Re: Template argument deduction

From:
Ulrich Eckhardt <ulrich.eckhardt@dominolaser.com>
Newsgroups:
comp.lang.c++.moderated
Date:
Tue, 24 Jan 2012 00:35:48 -0800 (PST)
Message-ID:
<7r52v8-o18.ln1@satorlaser.homedns.org>
Am 24.01.2012 02:41, schrieb kelvSYC:

I'm having a problem where it would seem like template arguments could
be deduced, but in reality the compiler barfs because it can't.
Suppose I have this generic functor:

struct HeapConvertInserter {
    template<class Value, class Key>
    shared_ptr<Value> operator()(const Key& key) { ... }
};


For the record, "Value" will not be deduced here, because it is not used
in the argument list of the function. There are several things that the
compiler could use:
1. The implementation of operator()
This won't be used because in the place where it is used, that
implementation might be unavailable. Also, there is nothing that keeps
two different instantiations from having the same implementation.
2. The assignee of the result
Since you can always ignore returned values, this isn't guaranteed to be
present. Also, if the assignee has a template assignment operator, you
would be lost again.

Now, consider a class which wraps a std::map<Key, shared_ptr<Value>>
and some kind of delegate class like HeapConvertInserter. One method
which uses the two goes as follows:

/* table is the std::map<Key, shared_ptr<Value>> instance, delegate is
the HeapConvertInserter instance */
if (table.count(key) == 0) {
    table.insert(std::map<Key, shared_ptr<Value>>::value_type(key,
delegate(key)));
}

When I try to compile, apparently it can't deduce the Value template
argument of the HeapConvertInserter's operator(), even though it would
appear that Value should appear as, well, Value as defined in the
std::map instance. Why is this happening?

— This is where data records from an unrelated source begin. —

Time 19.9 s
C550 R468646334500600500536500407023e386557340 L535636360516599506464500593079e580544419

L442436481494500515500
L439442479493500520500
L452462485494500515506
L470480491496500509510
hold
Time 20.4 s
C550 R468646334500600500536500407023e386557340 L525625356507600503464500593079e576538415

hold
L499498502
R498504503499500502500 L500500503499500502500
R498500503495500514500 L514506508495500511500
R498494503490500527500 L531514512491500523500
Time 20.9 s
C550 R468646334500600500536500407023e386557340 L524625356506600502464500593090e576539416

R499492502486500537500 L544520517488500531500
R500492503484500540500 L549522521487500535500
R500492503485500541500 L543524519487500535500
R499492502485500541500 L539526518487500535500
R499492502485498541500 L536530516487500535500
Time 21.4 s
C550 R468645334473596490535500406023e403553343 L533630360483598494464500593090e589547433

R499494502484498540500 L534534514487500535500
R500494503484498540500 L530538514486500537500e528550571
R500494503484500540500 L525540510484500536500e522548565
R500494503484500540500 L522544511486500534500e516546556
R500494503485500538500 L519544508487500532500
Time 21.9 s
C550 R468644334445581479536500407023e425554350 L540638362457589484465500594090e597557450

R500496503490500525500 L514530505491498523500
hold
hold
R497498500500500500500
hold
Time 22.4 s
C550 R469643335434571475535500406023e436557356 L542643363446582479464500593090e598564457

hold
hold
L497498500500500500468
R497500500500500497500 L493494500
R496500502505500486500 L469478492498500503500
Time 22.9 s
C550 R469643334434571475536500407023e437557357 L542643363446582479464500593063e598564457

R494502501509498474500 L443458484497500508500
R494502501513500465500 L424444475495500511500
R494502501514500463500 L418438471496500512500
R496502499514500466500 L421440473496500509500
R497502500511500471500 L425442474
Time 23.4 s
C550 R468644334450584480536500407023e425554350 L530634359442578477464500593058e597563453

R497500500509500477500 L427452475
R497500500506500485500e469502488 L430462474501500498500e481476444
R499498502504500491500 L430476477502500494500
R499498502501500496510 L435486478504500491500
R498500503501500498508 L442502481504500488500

No, sorry. You can reuse the name "Value" in many different places and
using it in one template won't automatically affect another.

Is there a way to make this work without moving the Value off of the
operator() template and into the class template?


Yes, see recent thread you started yourself, i.e. using explicit
template arguments. Note that if you don't want to repeat yourself, you
could reference the type inside the map using
key_type/value_type/element_type typedefs.